Los desafíos futuros para la integración de la carne sostenible

Idealmente, cuando aumenta la demanda de un producto, sigue una mayor oferta. El aumento de la oferta generalmente significa que los clientes tienen más opciones y, gracias a una mayor competencia, los precios bajan. Pero con la carne sostenible, estos aspectos económicos se complican por la forma en que está configurada actualmente la industria. Por un lado, los granjeros y proveedores que crían animales de forma sostenible tienden a utilizar instalaciones de procesamiento más pequeñas para sacrificar y envasar la carne. Pero gracias a la consolidación masiva en la industria cárnica, las normas de seguridad y calidad del USDA se han estandarizado para las instalaciones, independientemente de su tamaño. Como resultado, a los pequeños procesadores que operan con márgenes muy ajustados les resulta difícil mantenerse abiertos, y los enormes costos de cumplir con los estándares dificultan la puesta en marcha de nuevas instalaciones, lo que genera cuellos de botella en la cadena de suministro.

El precio también es un desafío, ya que los consumidores esperan que la carne sea barata. “En los últimos 50 años, una cosa que las empresas cárnicas han hecho muy bien es producir carne barata, y eso es lo que busca el consumidor estadounidense”, dice Salguero. Los subsidios gubernamentales, estimados en $38 mil millones al año en dólares de los contribuyentes, han ayudado a la industria cárnica convencional a mantener los precios bajos, así como a depender de mano de obra inmigrante más barata y de la cruel pero hipereficiente crianza y matanza de animales. “Ocurrió a expensas de los animales, el medio ambiente, el granjero: todos fueron castigados mientras el consumidor estadounidense obtenía carne barata.
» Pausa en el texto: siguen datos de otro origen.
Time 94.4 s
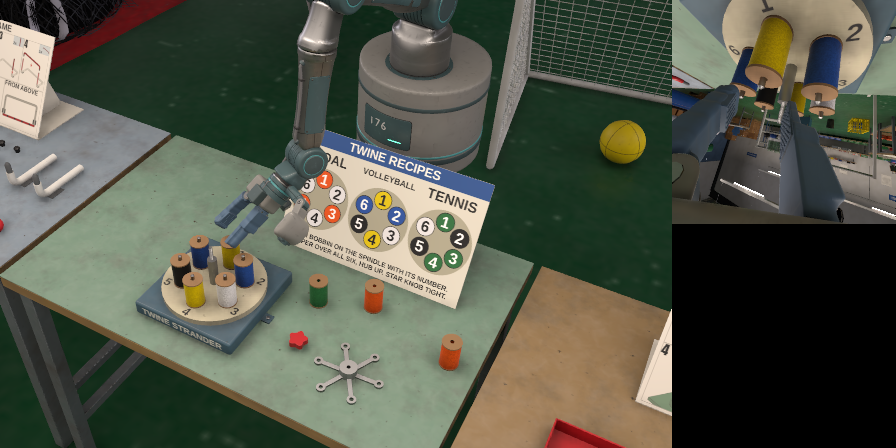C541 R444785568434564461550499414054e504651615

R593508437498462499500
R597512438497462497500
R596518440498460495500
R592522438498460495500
Pero no creemos que podamos decir simplemente ‘Oye, compra esto, es mucho más caro. Tenemos que ser competitivos”.

Criar y procesar carne sostenible es más costoso y requiere más mano de obra que la carne convencional, por lo que es probable que los precios siempre sean al menos un poco más altos sin cambios sistémicos mayores. Pero, mientras tanto, Wolf cree que resaltar las razones de salud de la carne sostenible es un enfoque para ganarse a los consumidores, así como para alentar un cambio gradual en lugar de un enfoque de todo o nada. “Realmente tenemos que trabajar para una mejor carne. Pero al mismo tiempo, todavía no podemos hacer perfecta la antítesis de lo suficientemente bueno”, dice Wolf. “La gente a menudo dirá que es carne de animales alimentados con pasto o nada, pero es realmente perjudicial para las personas de bajos ingresos”, y tal vez una vara demasiado alta para todos.

Para la mayoría de nosotros, podemos pensar en incorporar carne sostenible de la misma manera que lo hacemos con los productos orgánicos. Así como no renunciaría a las verduras porque no siempre puede comprarlas orgánicas o pagarlas, puede comprar carne sostenible cuando esté disponible y buscar formas de hacerla más conveniente y asequible, como un servicio de suscripción.

Es poco probable que el amor de Estados Unidos por la carne (o productos similares a la carne) cambie en el corto plazo. Pero con un poco de suerte, y el arduo trabajo de estas marcas de carne perdurables, nuestra relación con la carne podría comenzar a mejorar.